1620 – The Mayflower Compact is signed by the male passengers of the Mayflower in what is now Provincetown Harbor near Cape Cod, establishing government based on male majority vote and allegiance to the crown.
1634 – Pressured by Anglican Bishop John Atherton, the Irish House of Commons passes ‘An Act for the Punishment for the Vice of Buggery.’ In 1640, Bishop Atherton and his steward are tried and executed for buggery.
1675 – Gottfried Wilhelm Leibniz, German polymath, demonstrates integral calculus for the first time to find the area under the graph of y=f (x)

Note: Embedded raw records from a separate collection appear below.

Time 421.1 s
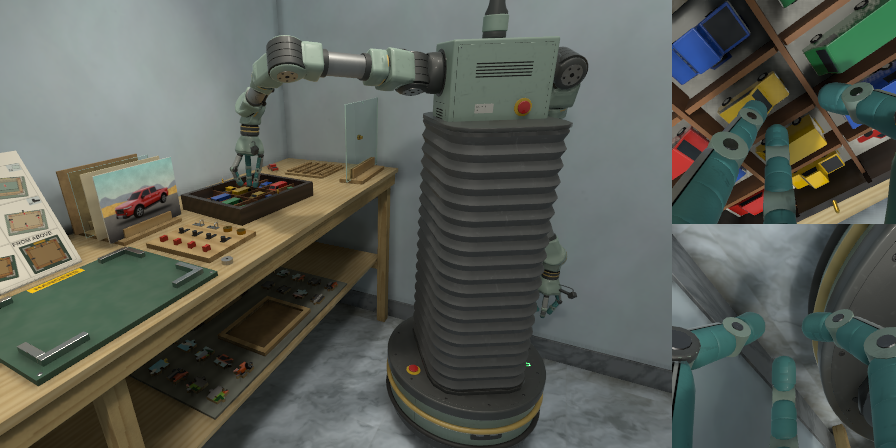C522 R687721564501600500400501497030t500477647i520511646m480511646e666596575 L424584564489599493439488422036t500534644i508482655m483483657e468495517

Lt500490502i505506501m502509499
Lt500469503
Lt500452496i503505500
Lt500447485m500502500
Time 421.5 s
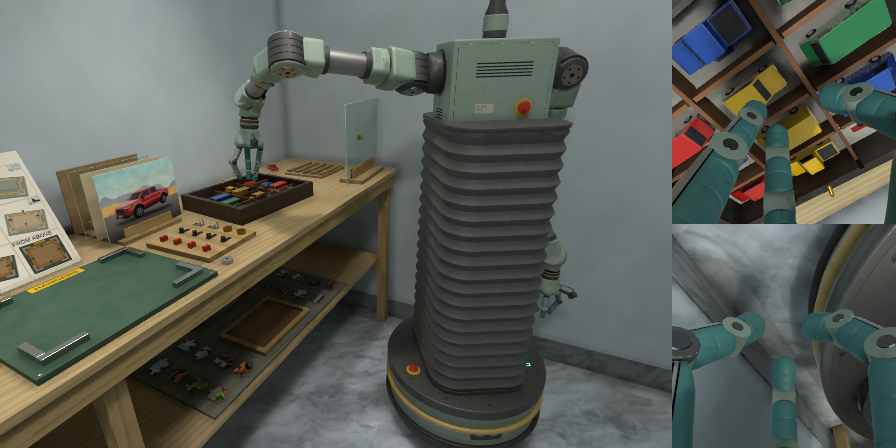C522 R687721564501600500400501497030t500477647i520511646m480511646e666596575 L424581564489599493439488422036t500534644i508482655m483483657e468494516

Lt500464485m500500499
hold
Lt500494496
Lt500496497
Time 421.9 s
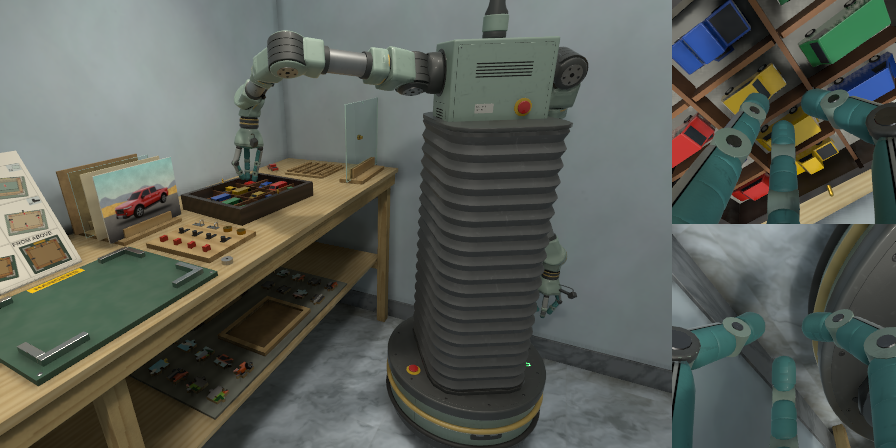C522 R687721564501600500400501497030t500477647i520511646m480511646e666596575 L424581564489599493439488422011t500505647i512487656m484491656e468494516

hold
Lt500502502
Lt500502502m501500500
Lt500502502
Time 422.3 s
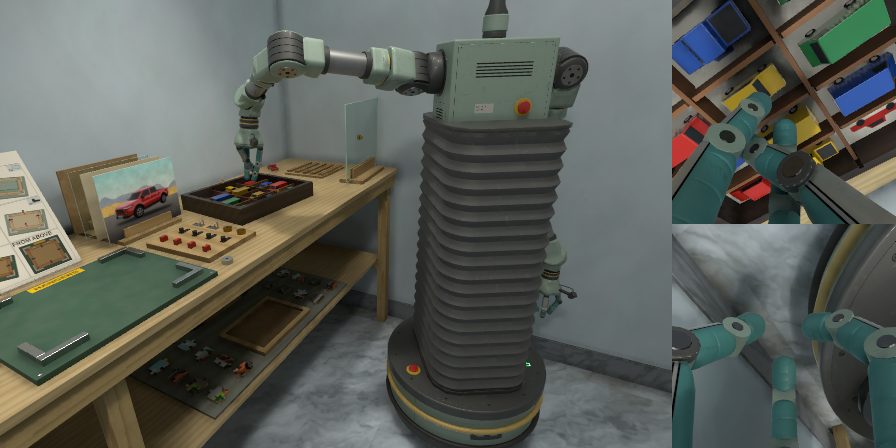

1744 – Abigail Adams born, politically influential First Lady, early advocate for women’s rights
1750 – Qing dynasty Ambans, commissioners sent to govern Tibet, are killed in a riot, along with the majority of Han Chinese and Manchus living in Lhasa, after the Tibetan regent is murdered. Qing Troops are sent, and quickly quell the rebellion.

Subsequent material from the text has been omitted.